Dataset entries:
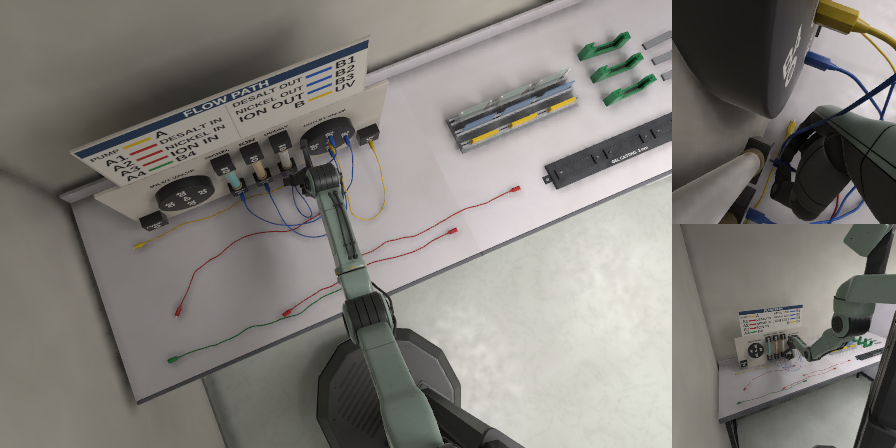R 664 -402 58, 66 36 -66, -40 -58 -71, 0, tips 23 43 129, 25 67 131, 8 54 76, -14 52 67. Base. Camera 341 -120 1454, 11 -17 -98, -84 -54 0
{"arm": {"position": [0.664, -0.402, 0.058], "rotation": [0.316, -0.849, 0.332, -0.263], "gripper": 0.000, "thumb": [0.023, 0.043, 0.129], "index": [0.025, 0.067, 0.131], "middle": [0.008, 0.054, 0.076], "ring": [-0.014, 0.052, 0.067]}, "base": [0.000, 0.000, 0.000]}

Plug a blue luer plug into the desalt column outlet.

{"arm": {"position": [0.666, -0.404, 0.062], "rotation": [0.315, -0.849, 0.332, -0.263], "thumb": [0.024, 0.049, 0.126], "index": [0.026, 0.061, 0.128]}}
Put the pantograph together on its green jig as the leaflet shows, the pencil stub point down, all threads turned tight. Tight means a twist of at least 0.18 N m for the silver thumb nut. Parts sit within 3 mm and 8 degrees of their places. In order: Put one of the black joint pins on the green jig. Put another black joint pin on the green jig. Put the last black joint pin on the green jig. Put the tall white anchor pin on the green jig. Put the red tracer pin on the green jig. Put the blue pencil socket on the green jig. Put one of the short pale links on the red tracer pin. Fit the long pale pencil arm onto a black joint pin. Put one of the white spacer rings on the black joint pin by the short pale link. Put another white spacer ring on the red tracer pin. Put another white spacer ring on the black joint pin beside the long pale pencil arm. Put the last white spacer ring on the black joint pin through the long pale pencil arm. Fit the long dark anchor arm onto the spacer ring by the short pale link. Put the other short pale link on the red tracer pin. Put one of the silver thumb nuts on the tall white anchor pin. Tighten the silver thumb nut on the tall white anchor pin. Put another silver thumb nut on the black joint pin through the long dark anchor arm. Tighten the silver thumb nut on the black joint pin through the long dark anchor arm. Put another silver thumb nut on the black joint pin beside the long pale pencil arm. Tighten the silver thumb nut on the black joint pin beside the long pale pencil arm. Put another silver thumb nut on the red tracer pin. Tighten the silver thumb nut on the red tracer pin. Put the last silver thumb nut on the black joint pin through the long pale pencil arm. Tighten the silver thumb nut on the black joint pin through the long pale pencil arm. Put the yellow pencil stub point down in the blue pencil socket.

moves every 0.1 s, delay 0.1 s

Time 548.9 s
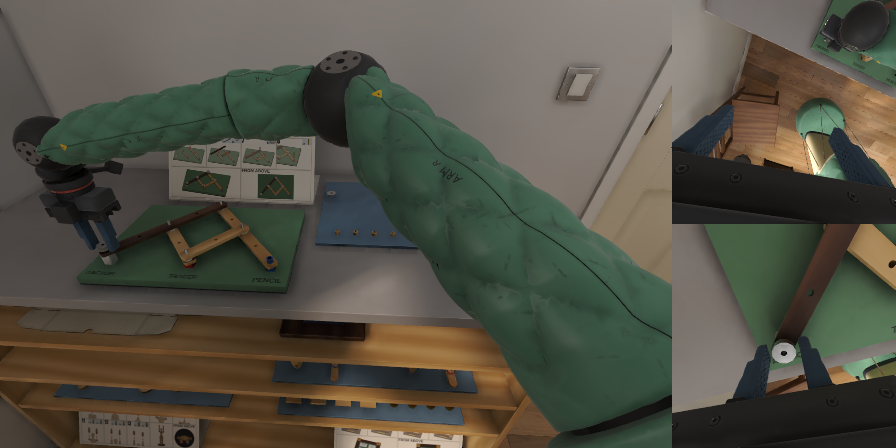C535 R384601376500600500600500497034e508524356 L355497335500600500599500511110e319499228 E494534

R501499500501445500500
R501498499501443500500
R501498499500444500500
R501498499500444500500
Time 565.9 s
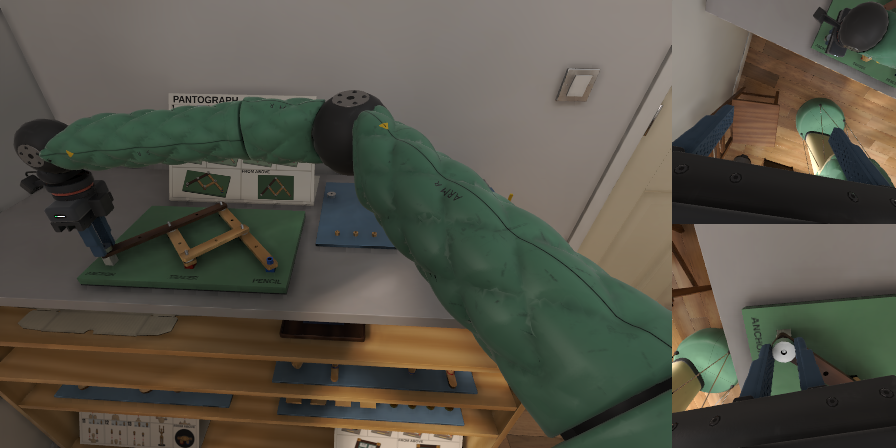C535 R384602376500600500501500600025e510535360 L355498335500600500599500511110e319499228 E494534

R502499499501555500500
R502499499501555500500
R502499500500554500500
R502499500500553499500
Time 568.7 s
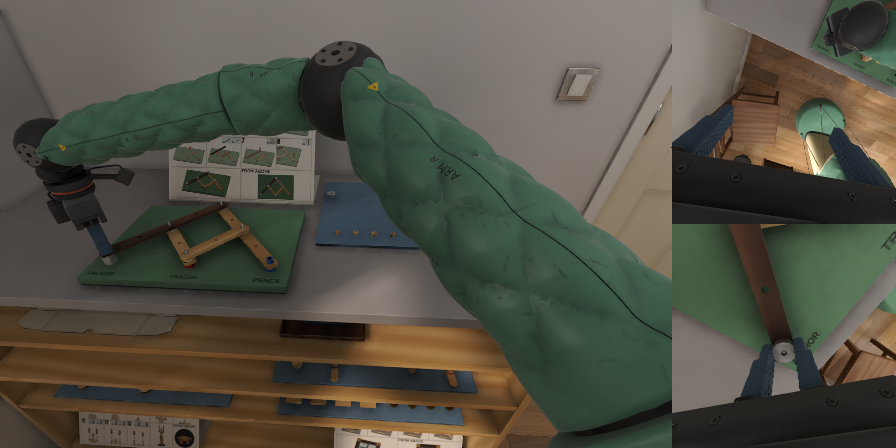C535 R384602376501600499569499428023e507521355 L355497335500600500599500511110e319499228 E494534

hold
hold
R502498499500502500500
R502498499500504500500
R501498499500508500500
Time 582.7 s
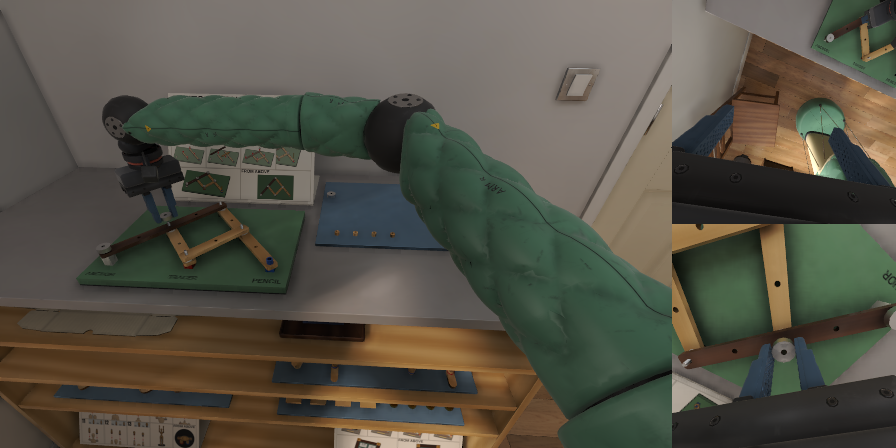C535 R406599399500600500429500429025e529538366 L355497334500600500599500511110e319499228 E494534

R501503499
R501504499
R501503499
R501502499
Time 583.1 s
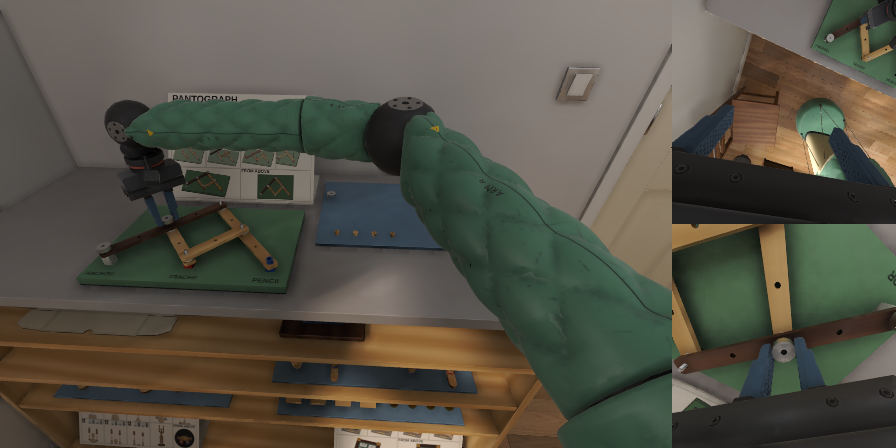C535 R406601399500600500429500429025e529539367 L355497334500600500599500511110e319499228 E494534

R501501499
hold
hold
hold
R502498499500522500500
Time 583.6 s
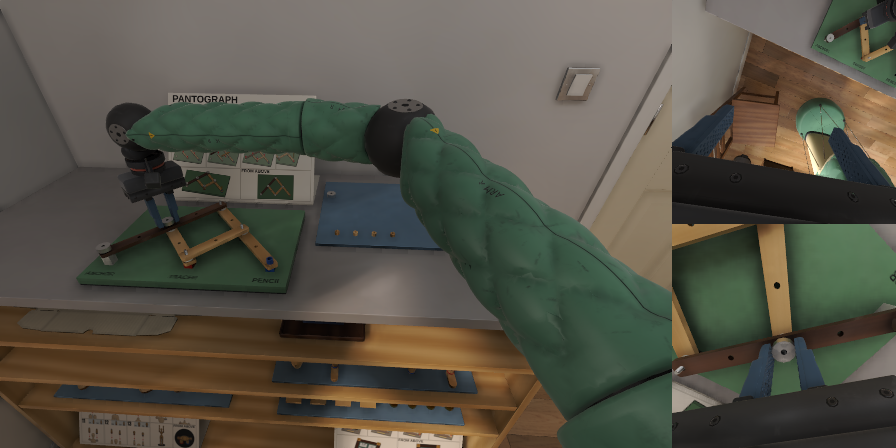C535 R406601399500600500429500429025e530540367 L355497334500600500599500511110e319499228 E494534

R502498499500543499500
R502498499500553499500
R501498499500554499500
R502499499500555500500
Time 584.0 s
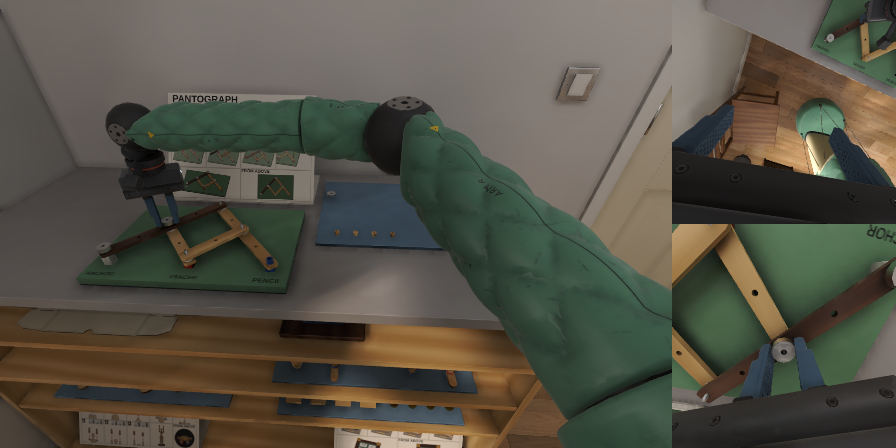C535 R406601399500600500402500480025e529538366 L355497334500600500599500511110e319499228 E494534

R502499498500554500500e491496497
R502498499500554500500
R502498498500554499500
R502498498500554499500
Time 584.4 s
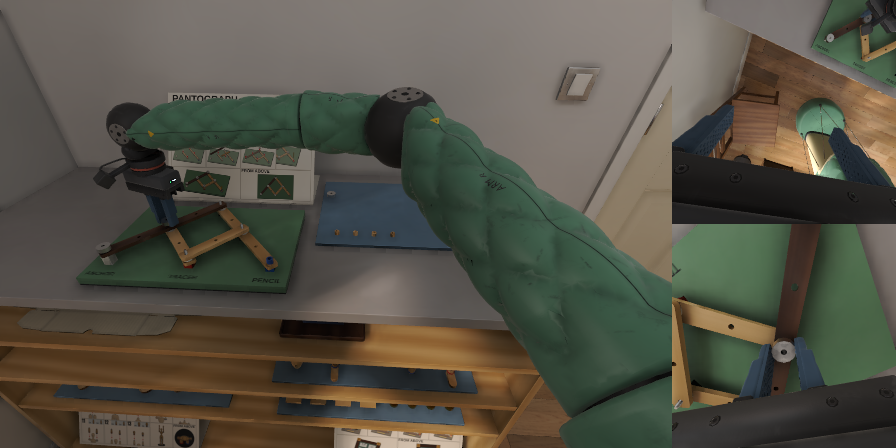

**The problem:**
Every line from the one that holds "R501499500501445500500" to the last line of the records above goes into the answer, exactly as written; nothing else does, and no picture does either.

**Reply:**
R501499500501445500500
R501498499501443500500
R501498499500444500500
R501498499500444500500
Time 565.9 s
C535 R384602376500600500501500600025e510535360 L355498335500600500599500511110e319499228 E494534

R502499499501555500500
R502499499501555500500
R502499500500554500500
R502499500500553499500
Time 568.7 s
C535 R384602376501600499569499428023e507521355 L355497335500600500599500511110e319499228 E494534

hold
hold
R502498499500502500500
R502498499500504500500
R501498499500508500500
Time 582.7 s
C535 R406599399500600500429500429025e529538366 L355497334500600500599500511110e319499228 E494534

R501503499
R501504499
R501503499
R501502499
Time 583.1 s
C535 R406601399500600500429500429025e529539367 L355497334500600500599500511110e319499228 E494534

R501501499
hold
hold
hold
R502498499500522500500
Time 583.6 s
C535 R406601399500600500429500429025e530540367 L355497334500600500599500511110e319499228 E494534

R502498499500543499500
R502498499500553499500
R501498499500554499500
R502499499500555500500
Time 584.0 s
C535 R406601399500600500402500480025e529538366 L355497334500600500599500511110e319499228 E494534

R502499498500554500500e491496497
R502498499500554500500
R502498498500554499500
R502498498500554499500
Time 584.4 s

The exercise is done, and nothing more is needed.